6. Check data index consistency
Requirement: PD, TiKV, TiDB are running, for example:
select count(*) from table as c1;
select count(*) from table force index `idx_name` as c2;
select c1 = c2;
  1. Also, for nodes that have been set to tombstone mode and decommissioned, how to clear the regions of the decommissioned kv in the pd layer using pd-ctl? → After completing operation 1, Tombstone: indicates that the TiKV Store is fully decommissioned, and you can use the remove-tombstone interface to safely clean up the TiKV in this state. from TiDB 数据库的调度 | PingCAP 文档中心 Specific operation → PD Control 使用说明 | PingCAP 文档中心
| username: 普罗米修斯 | Original post link

It was completed last Friday, basically following the above operations.

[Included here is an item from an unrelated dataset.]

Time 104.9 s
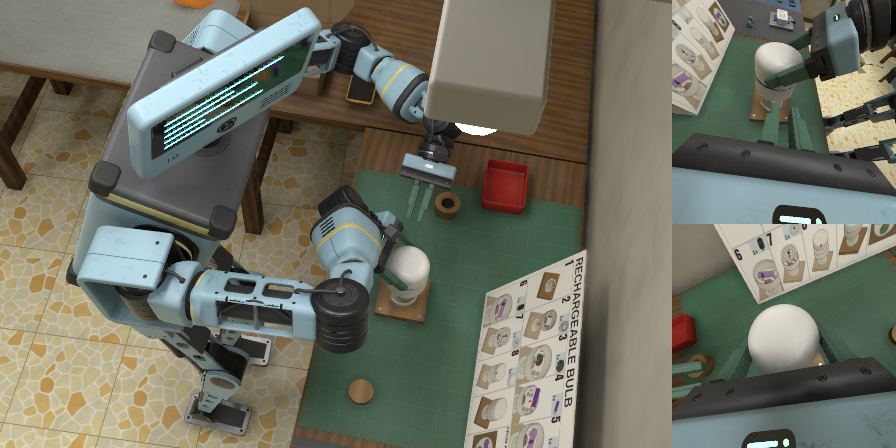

The difference was that after executing store remove-tombstone, some regions still had peers of the offline peers. By performing unsafe recover with the specified tombstone mode on all KV nodes and restarting the KV, the cluster returned to normal.

| username: jansu-dev | Original post link

OK!!!

| username: system | Original post link

This topic was automatically closed 60 days after the last reply. New replies are no longer allowed.